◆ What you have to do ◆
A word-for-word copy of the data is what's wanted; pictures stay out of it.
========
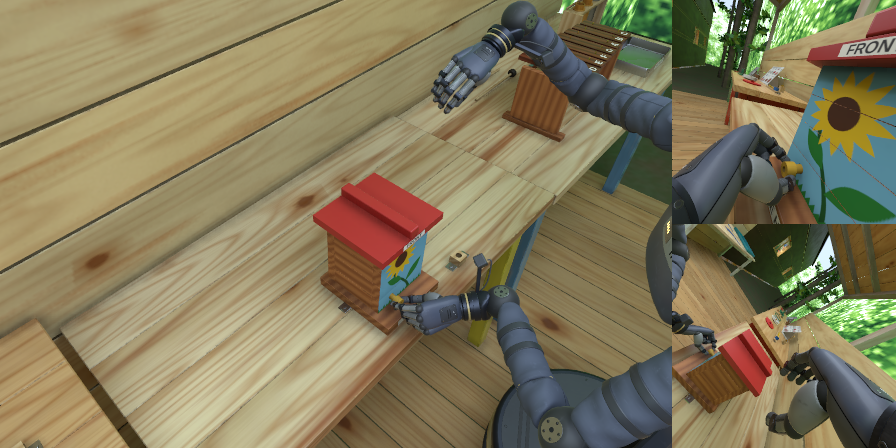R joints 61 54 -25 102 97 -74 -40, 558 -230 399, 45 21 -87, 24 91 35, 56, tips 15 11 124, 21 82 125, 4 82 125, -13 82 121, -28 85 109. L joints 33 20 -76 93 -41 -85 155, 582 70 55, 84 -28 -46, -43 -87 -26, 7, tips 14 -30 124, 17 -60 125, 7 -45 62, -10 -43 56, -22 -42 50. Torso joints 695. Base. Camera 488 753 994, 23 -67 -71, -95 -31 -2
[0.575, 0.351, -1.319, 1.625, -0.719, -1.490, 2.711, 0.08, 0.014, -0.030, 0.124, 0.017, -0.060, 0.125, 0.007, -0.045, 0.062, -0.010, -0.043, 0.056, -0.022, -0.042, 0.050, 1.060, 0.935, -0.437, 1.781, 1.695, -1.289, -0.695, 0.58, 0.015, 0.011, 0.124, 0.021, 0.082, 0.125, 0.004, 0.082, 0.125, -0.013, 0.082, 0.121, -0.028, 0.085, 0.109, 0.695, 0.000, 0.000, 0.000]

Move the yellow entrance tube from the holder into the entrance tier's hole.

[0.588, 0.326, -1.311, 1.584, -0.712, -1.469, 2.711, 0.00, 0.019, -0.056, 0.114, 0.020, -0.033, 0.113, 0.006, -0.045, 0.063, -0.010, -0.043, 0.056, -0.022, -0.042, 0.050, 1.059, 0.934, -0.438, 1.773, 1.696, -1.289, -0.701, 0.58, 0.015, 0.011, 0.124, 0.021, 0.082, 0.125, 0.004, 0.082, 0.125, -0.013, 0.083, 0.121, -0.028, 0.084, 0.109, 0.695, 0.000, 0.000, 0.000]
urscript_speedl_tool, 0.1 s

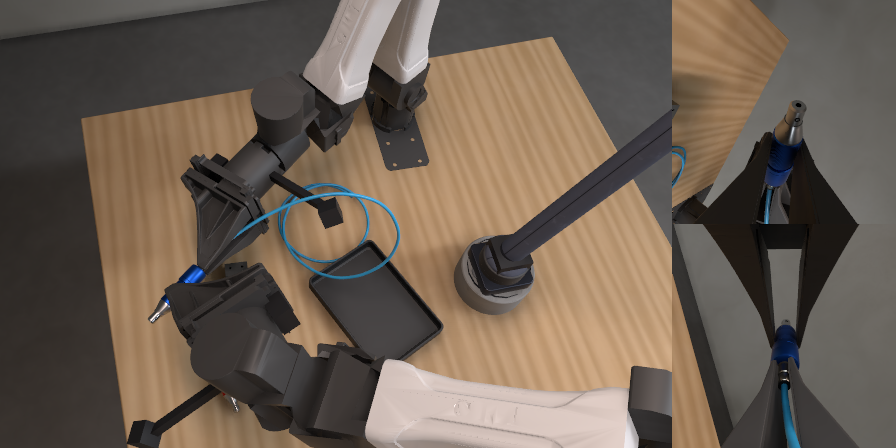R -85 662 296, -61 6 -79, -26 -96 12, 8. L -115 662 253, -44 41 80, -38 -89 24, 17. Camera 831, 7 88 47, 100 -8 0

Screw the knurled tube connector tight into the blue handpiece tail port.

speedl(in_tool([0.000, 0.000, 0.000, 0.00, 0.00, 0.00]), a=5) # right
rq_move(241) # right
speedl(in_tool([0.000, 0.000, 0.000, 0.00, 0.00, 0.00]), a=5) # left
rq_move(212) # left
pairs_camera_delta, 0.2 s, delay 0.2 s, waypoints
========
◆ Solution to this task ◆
R joints 61 54 -25 102 97 -74 -40, 558 -230 399, 45 21 -87, 24 91 35, 56, tips 15 11 124, 21 82 125, 4 82 125, -13 82 121, -28 85 109. L joints 33 20 -76 93 -41 -85 155, 582 70 55, 84 -28 -46, -43 -87 -26, 7, tips 14 -30 124, 17 -60 125, 7 -45 62, -10 -43 56, -22 -42 50. Torso joints 695. Base. Camera 488 753 994, 23 -67 -71, -95 -31 -2
[0.575, 0.351, -1.319, 1.625, -0.719, -1.490, 2.711, 0.08, 0.014, -0.030, 0.124, 0.017, -0.060, 0.125, 0.007, -0.045, 0.062, -0.010, -0.043, 0.056, -0.022, -0.042, 0.050, 1.060, 0.935, -0.437, 1.781, 1.695, -1.289, -0.695, 0.58, 0.015, 0.011, 0.124, 0.021, 0.082, 0.125, 0.004, 0.082, 0.125, -0.013, 0.082, 0.121, -0.028, 0.085, 0.109, 0.695, 0.000, 0.000, 0.000]

Move the yellow entrance tube from the holder into the entrance tier's hole.

[0.588, 0.326, -1.311, 1.584, -0.712, -1.469, 2.711, 0.00, 0.019, -0.056, 0.114, 0.020, -0.033, 0.113, 0.006, -0.045, 0.063, -0.010, -0.043, 0.056, -0.022, -0.042, 0.050, 1.059, 0.934, -0.438, 1.773, 1.696, -1.289, -0.701, 0.58, 0.015, 0.011, 0.124, 0.021, 0.082, 0.125, 0.004, 0.082, 0.125, -0.013, 0.083, 0.121, -0.028, 0.084, 0.109, 0.695, 0.000, 0.000, 0.000]
urscript_speedl_tool, 0.1 s

R -85 662 296, -61 6 -79, -26 -96 12, 8. L -115 662 253, -44 41 80, -38 -89 24, 17. Camera 831, 7 88 47, 100 -8 0

Screw the knurled tube connector tight into the blue handpiece tail port.

speedl(in_tool([0.000, 0.000, 0.000, 0.00, 0.00, 0.00]), a=5) # right
rq_move(241) # right
speedl(in_tool([0.000, 0.000, 0.000, 0.00, 0.00, 0.00]), a=5) # left
rq_move(212) # left
pairs_camera_delta, 0.2 s, delay 0.2 s, waypoints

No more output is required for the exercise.